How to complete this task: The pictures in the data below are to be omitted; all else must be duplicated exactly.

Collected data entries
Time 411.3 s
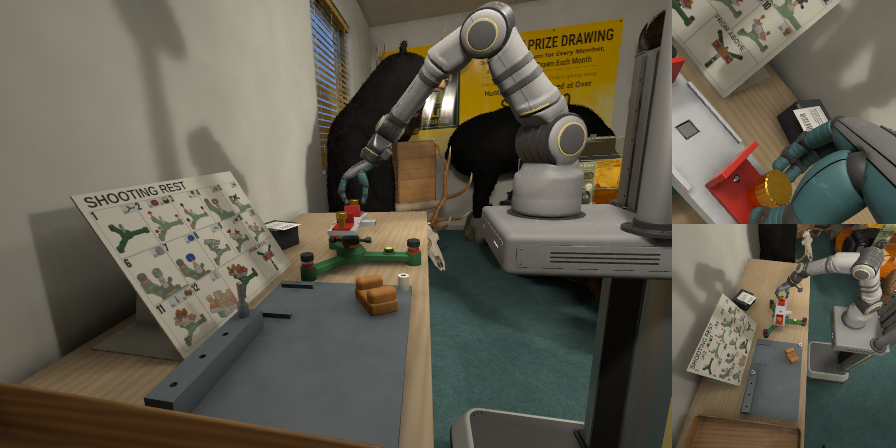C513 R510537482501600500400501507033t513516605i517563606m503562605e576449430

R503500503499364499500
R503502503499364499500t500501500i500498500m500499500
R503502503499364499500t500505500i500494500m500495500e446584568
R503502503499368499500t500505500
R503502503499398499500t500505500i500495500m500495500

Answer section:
Time 411.3 s
C513 R510537482501600500400501507033t513516605i517563606m503562605e576449430

R503500503499364499500
R503502503499364499500t500501500i500498500m500499500
R503502503499364499500t500505500i500494500m500495500e446584568
R503502503499368499500t500505500
R503502503499398499500t500505500i500495500m500495500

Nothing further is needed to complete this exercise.